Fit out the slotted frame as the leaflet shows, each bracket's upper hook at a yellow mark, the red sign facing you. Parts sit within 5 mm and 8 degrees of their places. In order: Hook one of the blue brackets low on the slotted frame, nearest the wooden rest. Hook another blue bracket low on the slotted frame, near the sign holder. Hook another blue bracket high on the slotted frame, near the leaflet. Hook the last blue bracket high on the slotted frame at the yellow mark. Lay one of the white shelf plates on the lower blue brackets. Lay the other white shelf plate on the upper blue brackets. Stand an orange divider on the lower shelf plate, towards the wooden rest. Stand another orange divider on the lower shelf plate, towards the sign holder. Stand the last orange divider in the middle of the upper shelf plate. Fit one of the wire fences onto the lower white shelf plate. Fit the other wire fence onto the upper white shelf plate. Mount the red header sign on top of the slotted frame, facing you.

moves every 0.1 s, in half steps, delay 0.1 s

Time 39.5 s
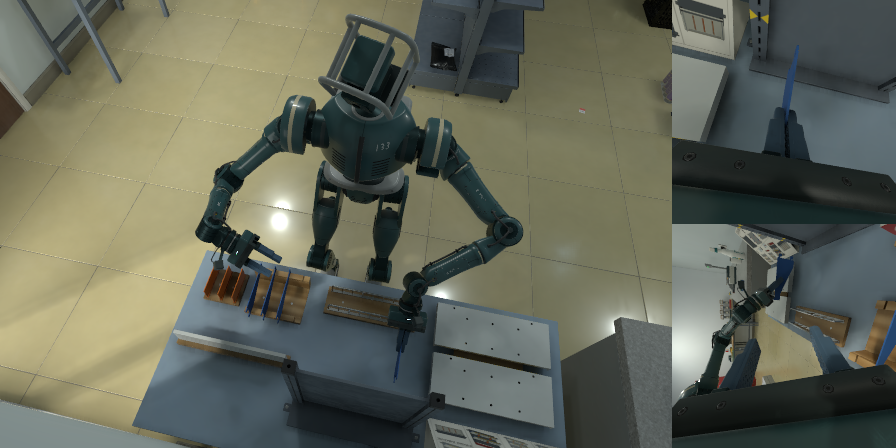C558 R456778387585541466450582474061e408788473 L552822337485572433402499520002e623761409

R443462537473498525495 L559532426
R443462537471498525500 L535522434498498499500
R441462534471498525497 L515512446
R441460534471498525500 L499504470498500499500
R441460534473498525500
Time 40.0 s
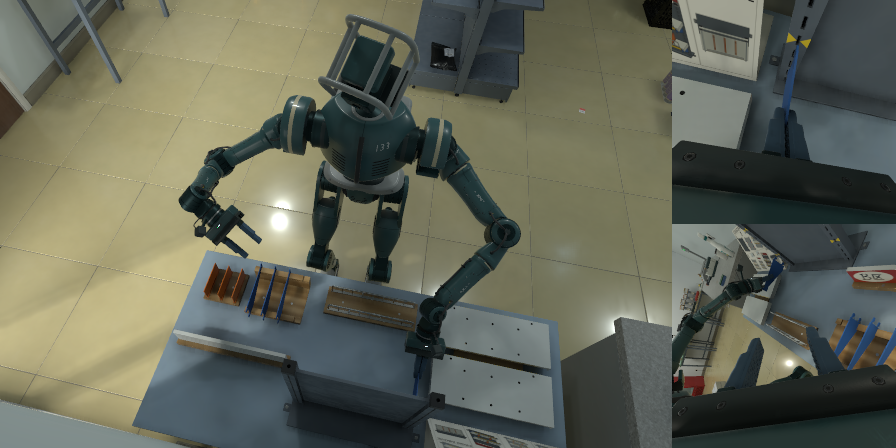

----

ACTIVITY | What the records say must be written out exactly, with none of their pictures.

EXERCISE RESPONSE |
Fit out the slotted frame as the leaflet shows, each bracket's upper hook at a yellow mark, the red sign facing you. Parts sit within 5 mm and 8 degrees of their places. In order: Hook one of the blue brackets low on the slotted frame, nearest the wooden rest. Hook another blue bracket low on the slotted frame, near the sign holder. Hook another blue bracket high on the slotted frame, near the leaflet. Hook the last blue bracket high on the slotted frame at the yellow mark. Lay one of the white shelf plates on the lower blue brackets. Lay the other white shelf plate on the upper blue brackets. Stand an orange divider on the lower shelf plate, towards the wooden rest. Stand another orange divider on the lower shelf plate, towards the sign holder. Stand the last orange divider in the middle of the upper shelf plate. Fit one of the wire fences onto the lower white shelf plate. Fit the other wire fence onto the upper white shelf plate. Mount the red header sign on top of the slotted frame, facing you.

moves every 0.1 s, in half steps, delay 0.1 s

Time 39.5 s
C558 R456778387585541466450582474061e408788473 L552822337485572433402499520002e623761409

R443462537473498525495 L559532426
R443462537471498525500 L535522434498498499500
R441462534471498525497 L515512446
R441460534471498525500 L499504470498500499500
R441460534473498525500
Time 40.0 s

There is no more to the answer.